To get to a refined, more accurate value of Pi, we need to smoothen the circle. For these calculations, we rely on the ingenious Pythagorean theorem that we learned in Grade 6. It states that the square of the hypotenuse (the side opposite the right angle) is equal to the sum of the squares of the other two sides.
With each calculation we cut each side of the quasy circle in half and double the number of sides of the circle. With more sides, the circle becomes rounder and smoother, and the Pi value nudges closer to its infinite value. Although the circle will appear round to the eye, mathematically, the circle will never be perfect, and the Pi can be calculated to its infinity.
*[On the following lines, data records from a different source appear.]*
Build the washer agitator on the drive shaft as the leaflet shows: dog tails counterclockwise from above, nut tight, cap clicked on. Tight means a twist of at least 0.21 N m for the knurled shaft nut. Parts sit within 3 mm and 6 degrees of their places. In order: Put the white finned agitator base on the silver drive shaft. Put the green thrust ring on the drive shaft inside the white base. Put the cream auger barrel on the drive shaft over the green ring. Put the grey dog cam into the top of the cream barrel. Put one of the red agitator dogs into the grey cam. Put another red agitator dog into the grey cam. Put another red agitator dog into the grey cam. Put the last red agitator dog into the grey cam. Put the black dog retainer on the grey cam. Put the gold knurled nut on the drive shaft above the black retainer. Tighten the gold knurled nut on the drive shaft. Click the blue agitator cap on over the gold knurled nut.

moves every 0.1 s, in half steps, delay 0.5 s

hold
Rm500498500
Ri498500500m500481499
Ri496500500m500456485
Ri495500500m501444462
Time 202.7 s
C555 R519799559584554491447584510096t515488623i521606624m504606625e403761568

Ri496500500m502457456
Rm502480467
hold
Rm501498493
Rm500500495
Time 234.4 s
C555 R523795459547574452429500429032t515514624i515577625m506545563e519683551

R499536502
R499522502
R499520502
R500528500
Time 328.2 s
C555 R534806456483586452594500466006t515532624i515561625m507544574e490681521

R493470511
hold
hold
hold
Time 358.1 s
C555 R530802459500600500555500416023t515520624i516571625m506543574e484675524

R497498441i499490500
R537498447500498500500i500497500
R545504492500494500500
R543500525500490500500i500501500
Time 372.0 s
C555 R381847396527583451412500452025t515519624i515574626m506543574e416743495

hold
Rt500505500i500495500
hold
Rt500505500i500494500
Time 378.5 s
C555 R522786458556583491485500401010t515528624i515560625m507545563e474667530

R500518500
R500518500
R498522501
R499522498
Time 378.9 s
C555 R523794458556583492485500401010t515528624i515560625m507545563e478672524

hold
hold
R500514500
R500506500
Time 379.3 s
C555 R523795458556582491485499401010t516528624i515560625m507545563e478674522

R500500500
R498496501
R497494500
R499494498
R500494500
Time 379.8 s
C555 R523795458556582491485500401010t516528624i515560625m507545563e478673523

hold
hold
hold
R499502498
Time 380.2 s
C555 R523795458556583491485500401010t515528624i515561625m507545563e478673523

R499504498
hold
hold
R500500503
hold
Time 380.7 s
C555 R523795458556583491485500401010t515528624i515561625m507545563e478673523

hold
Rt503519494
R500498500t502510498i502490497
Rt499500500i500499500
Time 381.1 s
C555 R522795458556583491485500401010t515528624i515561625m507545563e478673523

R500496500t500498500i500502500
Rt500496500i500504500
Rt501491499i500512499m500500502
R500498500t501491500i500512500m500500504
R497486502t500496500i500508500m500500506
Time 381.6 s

We cut one of the triangles in half and draw a separating line from the center of the circle up to the circumference (combined red RA and blue RB in the image), crossing the upper side of the triangle (R2). That full length of the separating line is equal to the radius, equal in length to each of the original triangle sides. Now, we need to calculate the values of the line section from the center point up to the crossing (red RA) and the line beyond the crossing (blue RB)). Here we need to do our first simple Pythagoras calculation. We know the length of the radius (R) and we know the length of R2 (R2 is of course exactly half of the radius). RA is thus calculated as follows:
RA = Square Root of ((R*R) - (R2 * R2))
Now that we know the value of RA, we calculate the value of RB, by simply deducting the RA from the value of the radius.
We are now ready to refine the circle line further. The initial six sides will be doubled to 12. With our second Pythagoras calculation, we obtain the hypotenuse of the yellow RB and R2 configuration, shown as a green line (S) in the image. The calculation is as follows:
S = Square Root of (( R2*R2) + (RB*RB))
With this calculation, we now have 12 equal sections around our circle and the Pi stands much improved at 3.13. Better, but that is not good enough.
And we continue. Using the same steps as above, we cut the sections by half again, and again. The Pi improves to 3.139, then 3.141. Once we get to 20 iterations, we have a near-perfect Pi value of 3.14159265358976. Of course, we write a simple program to do this for us. The sample code is shown below.
We can calculate to infinity; a number is never too small to be cut in half.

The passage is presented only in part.